I've had Big Wood beers in the past, mainly at beer festivals and have not been a fan.  I found most to have astringency that was out of balance.  I've heard that things have improved, and our friends like the place, so why not give them another try in their own environment?  I'll give my brief impressions of the beers below.  I grade on a 5 point scale with 3 being an average drinkable beer, 4 being stellar, and 5 being something I'd hoard or drink every day if possible.  For my credentials: I'm a BJCP judge and homebrewer for over 25 years.  At Big Wood they had two samplers--one with the regular rotation beers and one with the taproom exclusive and seasonals.  I ordered both and made my friends and wife watch me sip, sniff, and tap into my phone!

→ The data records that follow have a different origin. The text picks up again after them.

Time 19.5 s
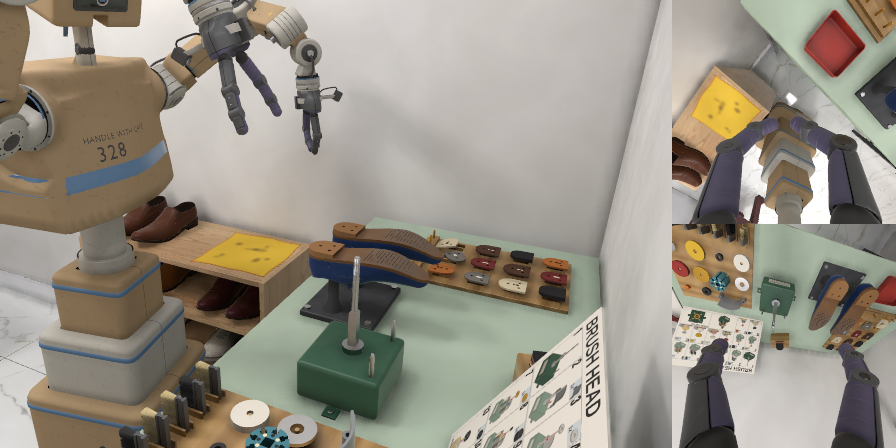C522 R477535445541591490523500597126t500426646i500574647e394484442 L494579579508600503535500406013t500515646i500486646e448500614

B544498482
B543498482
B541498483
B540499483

1) Amigo Grande: Mexican Lager--I get a hint of sulfur, but acceptable in the style and fades after first whiff.  Crisp finish.  Very easy to drink on a 50+ degree day!  4

2) Thrice Shy: Belgian golden strong ale--Doesn't hide its high alcohol content well, comes off a bit hot.  Plenty of pilsner malt character and fruity esters to add complexity though.  Fairly sweet but not cloying.  Not a bad American version of Belgian ale.  3.5

3) Bark Bite IPA--This has a pleasant citrus aroma to it.  Flavor has plenty of hop citrus character as well.  The body is pretty thin and the finish is pretty astringent.  3

4) Jack Savage Pale Ale--Not a ton of hop aroma to it.  Flavor has caramel notes, but not overly sweet.  Some bitterness present, mild orange flavors.  Well balanced pale ale.  3.5

5) Bad Axe Double IPA--Better than last time I had this.  Malty notes at first, but very bitter finish.  Lots of pine hop character.  Some alcohol to it.  3.5

6) Big Black Wolf: Black IPA--I'm not a fan of black IPA's in general.  This one is very bitter with strong roast and smoke.  Roast malt adds astringency to an already hop bitter beer. 3

7) Udder Stout: Milk Stout on Nitro--Pretty sweet (as it should be). Coconut flavors.  Thick mouthfeel and very creamy.  Mild milk chocolate as warms.  This was Sarajo's favorite.  3.5

8) Morning Wood: Coffee Ale--Better than in the past (used to be unbearably astringent).  Light coffee and chocolate aroma.  Flavor similar to aroma and more mellow than remembered.  Possible hint of diacetyl, but OK in this beer.  3.5

9) Yule Wood: Holiday/Winter Ale--Strong allspice, orange peel and clove in aroma.  Sweet flavor and lots of spices present. Brown sugar.  Allspice is strong in this one!  Luckily I like that flavor!  3.75

10) Forest Fire: Smoked Rye--Sweet malt present.  I can pick up the spicy rye.  Phenols from the smoked malt come off a bit band-aid rather than bacon.  I tend to like smoked beers, but this one isn't quite right for me.  3

I frankly had not been overly impressed with Big Wood beers in the past, finding most to be very thin and astringent for my liking.  I had also been a little turned off by the Dude-Bro style marketing (Morning Wood anyone?).  However, having been to the taproom and partaken of the glorious wooden ambiance, extensive mix of beer styles, and great customer service, I've been pleasantly surprised.  I'm always impressed when one of my favorite beers in a place is their lager--that takes some skill!  I still find that many of the beers border on thin body and astringent finish, but this has improved (I bumped up previous scores of 2-3 on a few to above average) since my last tasting.  When I get a similar effect in many beers at one brewery I start to think about water treatment.  Big Wood does filter and treat their water for different styles but don't do reverse osmosis.  Knowing how hard most of the water is in the Twin Cities area, I think that may be accentuating the bitterness in the hoppier beers here.  From talking with Ty, it sounds like he's always tweaking recipes and trying to improve the finished beer, and I can tell this is the case.  I think the beers here are pretty good, but the overall experience we had during this visit has elevated it to more than the sum of its parts.

I'd easily be tempted to go back to explore White Bear Lake and make Big Wood a stop on my tour in the future.  I'd love to check out some of the cute shops and even a steam-punk looking cocktail bar in town (Alchemist!).  Oh, and Ty says that they'll be coming out with a new FINE IPA in 750 bottles at the brewery very soon, so keep an eye out for it!